PastSellByDate that is shocking stuff - especially the maths, DD1 (yr6) started algebra last year. At the same time, people in her year group who struggled got really good support - and not from their peers, either. And that is in an ordinary state school only rated 'satisfactory' last year by OFSTED.

In Yr1 I would be very wary of going down the tutoring route, though - I'd ask for a lot more information from the teacher about where the weaknesses were (a good school will provide this because support from engaged parents at home is invaluable) and work on those. I'd also definitely foster a love of reading by finding other texts - reading scheme books are mostly pretty awful, and most schools have not yet cottoned on to the fact that there is much better stuff out there. (mrz could tell you all about that)

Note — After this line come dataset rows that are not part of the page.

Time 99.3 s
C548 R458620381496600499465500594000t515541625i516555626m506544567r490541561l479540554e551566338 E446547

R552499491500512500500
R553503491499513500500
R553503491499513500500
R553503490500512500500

And in Yr1 they are still very young - DD1 entered Yr1 just above average, halfway through the first term something happened and she started flying and ended the year 3 years above average - she hasn't looked back (though others have caught her up, thank goodness, she is now part of a girl gang who are dead set on doing well at school, write books in their spare time, hate Justin Bieber and wear purple nail polish any time they can get away with it) (Which is during the holidays only, as the school has banned nail polish. Oh well.)

Cat19 · 27/03/2012 22:10

Try Reading Recovery go to
readingrecovery.ioe.ac.uk/centres/380.html

That will list centres in your area. RR is a literacy intervention scheme, funded by Govt for the 20% of year 1 children that don't make the grade, yes that means that 20% of children are not reading at their appropriate age level!

RR has an 81% success rate for Y1 children.

Mine was NC 1c in Year 2 I sourced my own RR teacher and she saved my DD from the 20% figure!

It's not about a tutor, or private school, small class numbers, more reading, better reading, the only solution is an expert.

This scheme is not for SENCO children.